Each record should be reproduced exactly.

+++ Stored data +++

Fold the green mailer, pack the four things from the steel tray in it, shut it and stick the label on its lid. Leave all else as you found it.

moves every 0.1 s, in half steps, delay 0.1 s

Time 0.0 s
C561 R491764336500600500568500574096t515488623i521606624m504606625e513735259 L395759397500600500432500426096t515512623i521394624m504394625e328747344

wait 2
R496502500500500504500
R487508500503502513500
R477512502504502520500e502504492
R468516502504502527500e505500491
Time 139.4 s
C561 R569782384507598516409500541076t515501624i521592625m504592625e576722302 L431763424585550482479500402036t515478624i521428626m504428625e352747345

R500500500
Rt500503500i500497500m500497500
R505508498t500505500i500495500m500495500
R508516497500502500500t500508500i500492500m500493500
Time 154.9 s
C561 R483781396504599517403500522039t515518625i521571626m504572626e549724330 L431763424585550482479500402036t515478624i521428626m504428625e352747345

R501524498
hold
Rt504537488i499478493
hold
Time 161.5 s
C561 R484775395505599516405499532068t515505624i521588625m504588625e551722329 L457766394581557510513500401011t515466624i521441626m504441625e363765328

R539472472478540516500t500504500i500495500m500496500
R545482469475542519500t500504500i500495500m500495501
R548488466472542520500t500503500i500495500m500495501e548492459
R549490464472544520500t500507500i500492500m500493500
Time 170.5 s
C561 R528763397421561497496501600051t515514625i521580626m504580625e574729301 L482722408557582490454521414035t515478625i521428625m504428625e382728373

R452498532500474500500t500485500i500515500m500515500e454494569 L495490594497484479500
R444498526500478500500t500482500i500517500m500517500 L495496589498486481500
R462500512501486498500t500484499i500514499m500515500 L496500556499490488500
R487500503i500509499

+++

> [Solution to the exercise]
Fold the green mailer, pack the four things from the steel tray in it, shut it and stick the label on its lid. Leave all else as you found it.

moves every 0.1 s, in half steps, delay 0.1 s

Time 0.0 s
C561 R491764336500600500568500574096t515488623i521606624m504606625e513735259 L395759397500600500432500426096t515512623i521394624m504394625e328747344

wait 2
R496502500500500504500
R487508500503502513500
R477512502504502520500e502504492
R468516502504502527500e505500491
Time 139.4 s
C561 R569782384507598516409500541076t515501624i521592625m504592625e576722302 L431763424585550482479500402036t515478624i521428626m504428625e352747345

R500500500
Rt500503500i500497500m500497500
R505508498t500505500i500495500m500495500
R508516497500502500500t500508500i500492500m500493500
Time 154.9 s
C561 R483781396504599517403500522039t515518625i521571626m504572626e549724330 L431763424585550482479500402036t515478624i521428626m504428625e352747345

R501524498
hold
Rt504537488i499478493
hold
Time 161.5 s
C561 R484775395505599516405499532068t515505624i521588625m504588625e551722329 L457766394581557510513500401011t515466624i521441626m504441625e363765328

R539472472478540516500t500504500i500495500m500496500
R545482469475542519500t500504500i500495500m500495501
R548488466472542520500t500503500i500495500m500495501e548492459
R549490464472544520500t500507500i500492500m500493500
Time 170.5 s
C561 R528763397421561497496501600051t515514625i521580626m504580625e574729301 L482722408557582490454521414035t515478625i521428625m504428625e382728373

R452498532500474500500t500485500i500515500m500515500e454494569 L495490594497484479500
R444498526500478500500t500482500i500517500m500517500 L495496589498486481500
R462500512501486498500t500484499i500514499m500515500 L496500556499490488500
R487500503i500509499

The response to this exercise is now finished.